We are still looking for more Worker Shares.   Even if you’ve already paid for a share, it’s a way to earn extra vegetables (for eating, canning, giving to your neighbors, etc.).  If you can’t be one, please encourage someone else. We can use people whether they can commit to a regular schedule or not. These next few months are particularly difficult as all phases of work are being done each week.  And it is so beautiful and peaceful out here in the rolling hills of Amish country, it’ll almost feel like a vacation (?). J

As you may notice, there are a lot of question marks in next week’s predicted produce lineup. We have entered what I think to be the most difficult time of the year for a CSA farmer. How do you effectively bridge the gap between spring and summer crops? When the weather stays as warm as it has been, it is great to move the tomatoes along, but it also makes the spring crops end quickly. That is why we are so unsure of what will be available next week. With some rain (remember what that is?) and warmer temps, most of next week’s stuff should make it. We’ll see.  (It’s a little bit like Russian Roulette with the weather, I suppose.)

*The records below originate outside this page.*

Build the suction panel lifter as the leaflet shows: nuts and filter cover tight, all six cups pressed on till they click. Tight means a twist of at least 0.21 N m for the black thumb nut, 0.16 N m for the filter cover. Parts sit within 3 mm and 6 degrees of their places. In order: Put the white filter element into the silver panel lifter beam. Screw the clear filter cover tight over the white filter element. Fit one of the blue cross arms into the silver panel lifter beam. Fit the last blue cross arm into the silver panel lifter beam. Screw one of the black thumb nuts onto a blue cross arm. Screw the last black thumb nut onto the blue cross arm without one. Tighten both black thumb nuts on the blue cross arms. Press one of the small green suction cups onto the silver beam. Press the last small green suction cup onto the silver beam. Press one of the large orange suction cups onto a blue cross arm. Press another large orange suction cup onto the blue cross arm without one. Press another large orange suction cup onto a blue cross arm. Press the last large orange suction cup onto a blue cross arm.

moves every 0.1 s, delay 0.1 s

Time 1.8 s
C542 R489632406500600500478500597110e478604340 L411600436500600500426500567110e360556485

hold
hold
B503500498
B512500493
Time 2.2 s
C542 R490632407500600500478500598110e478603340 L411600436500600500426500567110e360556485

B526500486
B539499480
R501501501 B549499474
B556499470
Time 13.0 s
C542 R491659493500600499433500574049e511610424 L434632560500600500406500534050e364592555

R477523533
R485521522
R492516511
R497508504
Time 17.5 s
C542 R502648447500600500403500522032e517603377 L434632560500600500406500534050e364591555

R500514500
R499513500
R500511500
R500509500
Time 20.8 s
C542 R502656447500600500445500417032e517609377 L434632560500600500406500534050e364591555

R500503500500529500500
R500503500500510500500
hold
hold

SWISS CHARD is the spinachy-looking vegetable with the colored stalk.  While a member of the beet family, it can be prepared  in the same way as spinach (eaten raw or sautéed) and its beautiful stems can be sliced up in raw salads to add color or sautéed with the leaves in dishes. Swiss chard  is rich in vitamins and minerals, although it does contain oxalic acid, which can make it difficult for some people to digest.  See super yummy recipe below.

SCALLIONS are the straight, stalk-like veggie in your bags this week.  They are a member of the onion family, and both the white bulb and the green stalks are used in cooking  “Scallions’ dark-green ends have a delicate sharpness reminiscent of chives and a light, crisp texture, but they wilt and discolor when cooked too long, so are often added to a dish just before serving. The white parts have an oniony punch, and because their texture is more substantial, they withstand longer cooking times. Remove a couple of inches from the green tops, which often have a scraggly texture. Rinse scallions under cold running water and pull off any bruised or slimy green leaves. Cut off and discard the root end, or trim it if using whole scallions.  To store, wrap whole, trimmed scallions in paper towel and place in a zip-top bag in the fridge.”  They’ll last about a week. (from www.finecooking.com)

The last of the BOK CHOY for the season has entered the bags.  (Was that a shout of relief I heard?